Open-access DISTAL FEMUR HEMIEPIPHYSIODESIS IN KNEE RECURVATUM: A NEW SURGICAL TECHNIQUE

HEMIEPIFISIODESE DO FÊMUR DISTAL NO JOELHO RECURVATO: NOVA PROPOSTA CIRÚRGICA

ABSTRACT

Introduction:  The genu recurvatum is characterized by a hyperextension deformity of the knee in the sagittal plane. Among its causes are conditions such as arthrogryposis, cerebral palsy, poliomyelitis, sequelae of tibial tuberosity fracture and some syndromes with generalized joint hypermobility.

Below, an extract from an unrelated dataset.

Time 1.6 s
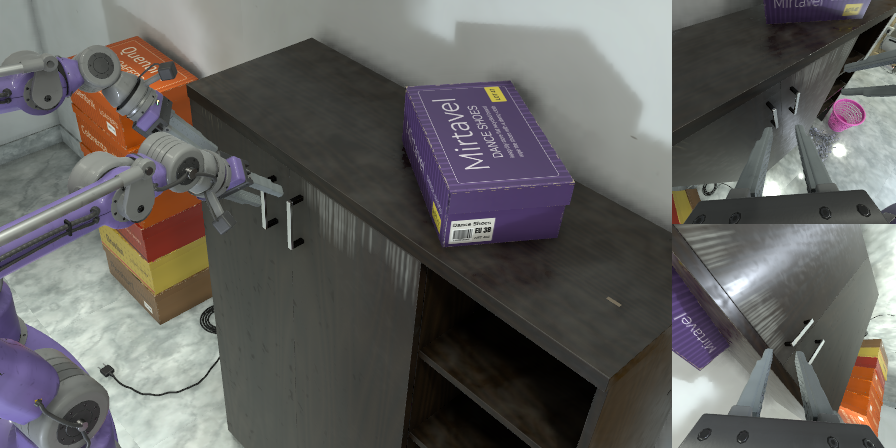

Treatment of this deformity can be challenging and, to date, aggressive methods such as femur or tibial osteotomies are the most used for its correction.

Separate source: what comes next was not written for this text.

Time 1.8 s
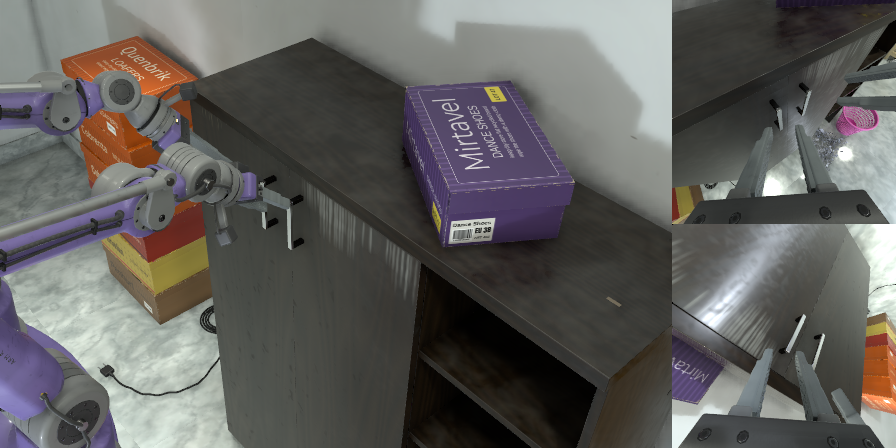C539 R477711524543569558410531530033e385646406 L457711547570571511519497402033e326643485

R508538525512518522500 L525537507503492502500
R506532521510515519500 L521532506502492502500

Objective:  This study aimed to describe a new surgical technique for correcting genu recurvatum.

Methods:  This is a prospective clinical study of children who underwent posterior hemiepiphysiodesis of the distal femur with transphyseal screws.

Results:  The approach proved to be safe and useful for genu recurvatum deformities, with femoral or articular apex.

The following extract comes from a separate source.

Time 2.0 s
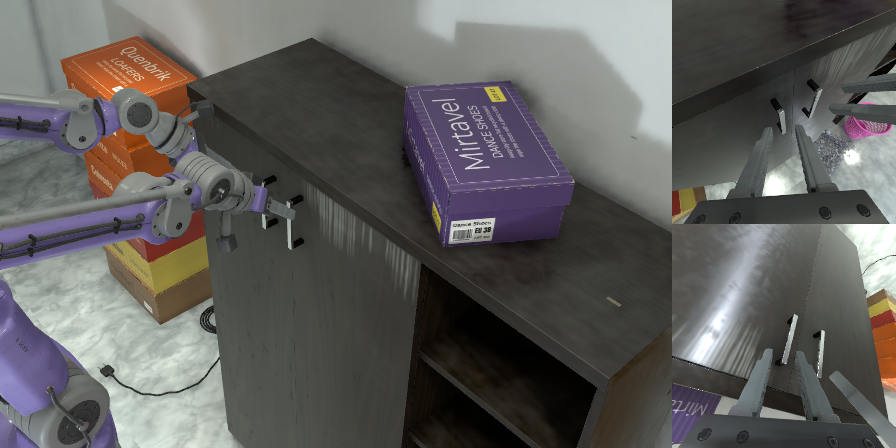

Conclusion:  This approach shows great potential for correcting genu recurvatum in the developing skeleton, being an excellent alternative to the more aggressive methods currently used to treat this deformity. Level of evidence IV, Case Series.

Keywords: Bone Retroversion; Orthopedic Procedures; Minimally Invasive Surgical Procedures; Knee Joint; Growth and Development; Growth Plate

RESUMO

Introdução:  O joelho recurvato é caracterizado por uma deformidade em hiperextensão do joelho no plano sagital. Entre suas causas, estão condições como artrogripose, paralisia cerebral, poliomielite, sequelas de fratura da tuberosidade da tíbia e algumas síndromes com hipermobilidade articular generalizada. O tratamento dessa deformidade pode ser desafiador e, até o momento, métodos agressivos como osteotomias do fêmur ou da tíbia são os mais utilizados para sua correção.

Objetivo:  Descrever uma nova técnica cirúrgica de correção do genu recurvatum.

Métodos:  Estudo clínico prospectivo de crianças submetidas à hemiepifisiodese posterior do fêmur distal com parafusos transfisários.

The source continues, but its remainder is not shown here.